Mean depth per individual
First we will look at the distribution of mean depth among individuals. We read the data in with
ind_depth <- read_delim("./cichlid_subset.idepth", delim = "\t", col_names = c("ind", "nsites", "depth"), skip = 1)
Then we plot the distribution as a histogram using
a <- ggplot(ind_depth, aes(depth)) + geom_histogram(fill = "dodgerblue1", colour = "black", alpha = 0.3) a + theme_light()
Because we are only plotting data for 16 individuals, the plot looks a little disjointed. While there is some evidence that some individuals were sequenced to a higher depth than others, there are no extreme outliers. So this doesn’t suggest any issue with individual sequencing depth.
Proportion of missing data per individual
Next we will look at the proportion of missing data per individual. We read in the data below:
ind_miss <- read_delim("./cichlid_subset.imiss", delim = "\t", col_names = c("ind", "ndata", "nfiltered", "nmiss", "fmiss"), skip = 1)
This is very similar to the missing data per site. Here we will focus on the
fmiss column - i.e. the proportion of missing data.
a <- ggplot(ind_miss, aes(fmiss)) + geom_histogram(fill = "dodgerblue1", colour = "black", alpha = 0.3) a + theme_light()
Again this shows us, the proportion of missing data per individual is very small indeed. It ranges from 0.01-0.16, so we can safely say our individuals sequenced well.
ind_het <- read_delim("./cichlid_subset.het", delim = "\t", col_names = c("ind","ho", "he", "nsites", "f"), skip = 1)
a <- ggplot(ind_het, aes(f)) + geom_histogram(fill = "dodgerblue1", colour = "black", alpha = 0.3) a + theme_light()
Applying filters to the VCF
Now we have an idea of how to set out thresholds, we will do just that. First of all, we will set some simple variables in order to make our filtering command more straightforward.
Then next we will set our chosen filters like so:
# set filters MAF=0.1 MISS=0.9 QUAL=30 MIN_DEPTH=10 MAX_DEPTH=50
Finally we run the following
vcftools command on the data to produce a filtered vcf. We will investigate the options as the filtering is running.
# move to the vcf directory cd vcf # perform the filtering with vcftools vcftools --gzvcf $VCF_IN \ --remove-indels --maf $MAF --max-missing $MISS --minQ $QUAL \ --min-meanDP $MIN_DEPTH --max-meanDP $MAX_DEPTH \ --minDP $MIN_DEPTH --maxDP $MAX_DEPTH --recode --stdout | gzip -c > \ $VCF_OUT
What have we done here?
--gvcf- input path – denotes a gzipped vcf file
--remove-indels- remove all indels (SNPs only)
--maf- set minor allele frequency - 0.1 here
--max-missing- set minimum missing data. A little counterintuitive - 0 is totally missing, 1 is none missing. Here 0.9 means we will tolerate 10% missing data.
--minQ- this is just the minimum quality score required for a site to pass our filtering threshold.
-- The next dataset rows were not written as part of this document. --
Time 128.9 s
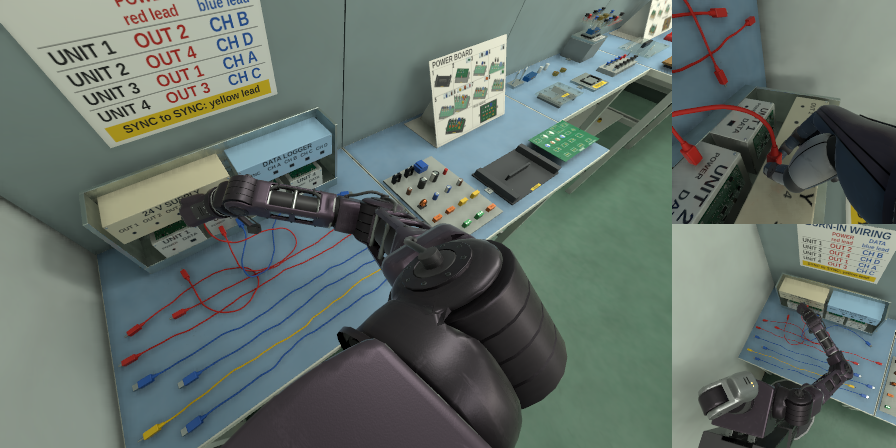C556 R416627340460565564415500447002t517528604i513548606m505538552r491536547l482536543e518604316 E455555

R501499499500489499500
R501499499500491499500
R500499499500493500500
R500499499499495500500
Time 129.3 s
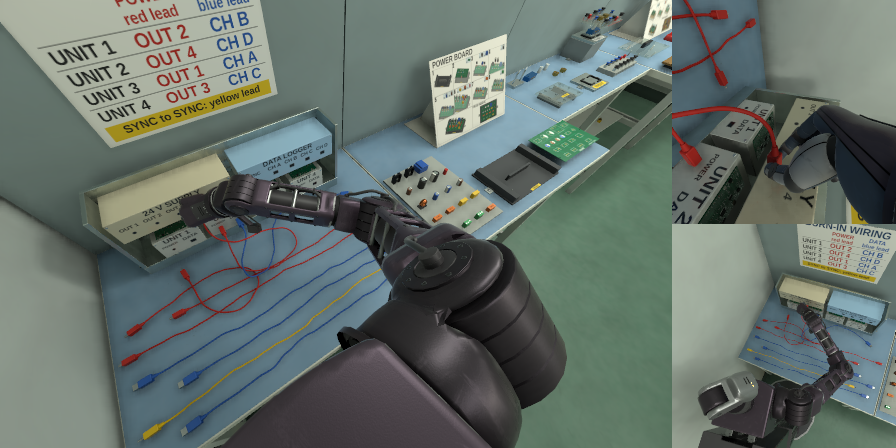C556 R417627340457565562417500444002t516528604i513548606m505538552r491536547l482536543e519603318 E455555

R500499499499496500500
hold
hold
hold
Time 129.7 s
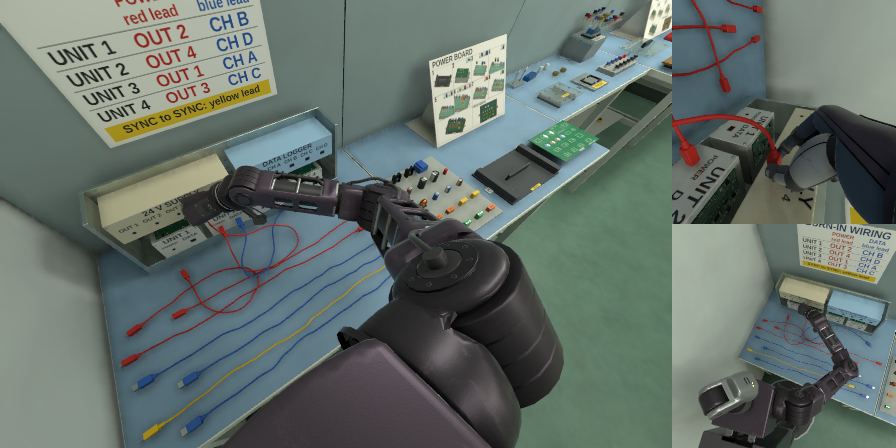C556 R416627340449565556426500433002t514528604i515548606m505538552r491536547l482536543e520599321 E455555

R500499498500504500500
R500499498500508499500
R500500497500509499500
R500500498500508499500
Here we set it to 30.
--min-meanDP- the minimum mean depth for a site.
--max-meanDP- the maximum mean depth for a site.
--minDP- the minimum depth allowed for a genotype - any individual failing this threshold is marked as having a missing genotype.
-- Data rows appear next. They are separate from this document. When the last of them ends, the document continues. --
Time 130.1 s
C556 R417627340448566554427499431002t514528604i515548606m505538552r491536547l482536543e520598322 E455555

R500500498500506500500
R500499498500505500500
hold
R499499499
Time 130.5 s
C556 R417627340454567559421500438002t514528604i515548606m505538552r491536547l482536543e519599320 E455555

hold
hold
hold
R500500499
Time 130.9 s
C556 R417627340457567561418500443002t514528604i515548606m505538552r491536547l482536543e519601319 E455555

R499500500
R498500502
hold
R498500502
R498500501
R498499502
--maxDP- the maximum depth allowed for a genotype - any individual failing this threshold is marked as having a missing genotype.
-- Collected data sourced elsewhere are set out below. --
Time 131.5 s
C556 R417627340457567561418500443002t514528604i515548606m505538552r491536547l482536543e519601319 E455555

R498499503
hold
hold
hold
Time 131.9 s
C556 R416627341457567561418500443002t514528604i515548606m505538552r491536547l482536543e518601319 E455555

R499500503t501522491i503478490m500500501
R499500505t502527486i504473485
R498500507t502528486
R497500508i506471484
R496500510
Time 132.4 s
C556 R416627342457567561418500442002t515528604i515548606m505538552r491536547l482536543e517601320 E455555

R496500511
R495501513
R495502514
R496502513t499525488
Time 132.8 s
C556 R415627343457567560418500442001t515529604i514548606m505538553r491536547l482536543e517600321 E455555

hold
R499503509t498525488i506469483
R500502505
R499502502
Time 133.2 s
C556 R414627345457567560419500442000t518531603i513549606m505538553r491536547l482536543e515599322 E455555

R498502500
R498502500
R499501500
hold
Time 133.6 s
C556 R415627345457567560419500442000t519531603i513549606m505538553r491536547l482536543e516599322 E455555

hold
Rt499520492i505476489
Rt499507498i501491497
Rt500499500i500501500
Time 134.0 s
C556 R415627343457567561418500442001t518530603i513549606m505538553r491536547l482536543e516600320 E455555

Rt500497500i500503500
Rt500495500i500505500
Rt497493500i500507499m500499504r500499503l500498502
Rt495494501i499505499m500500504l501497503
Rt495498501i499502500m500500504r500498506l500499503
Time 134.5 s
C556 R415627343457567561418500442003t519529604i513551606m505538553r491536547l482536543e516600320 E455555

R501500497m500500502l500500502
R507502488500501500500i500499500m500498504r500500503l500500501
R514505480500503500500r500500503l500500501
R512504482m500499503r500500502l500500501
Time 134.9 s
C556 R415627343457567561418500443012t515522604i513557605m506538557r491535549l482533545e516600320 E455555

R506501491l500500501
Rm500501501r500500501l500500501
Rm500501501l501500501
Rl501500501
--recode- recode the output - necessary to output a vcf
--stdout- pipe the vcf out to the stdout (easier for file handling)
Now, how many variants remain? There are two ways to examine this - look at the vcftools log or the same way we tried before.
cat out.log bcftools view -H cichlid_full_filtered.vcf.gz | wc -l
You can see we have substantially filtered our dataset!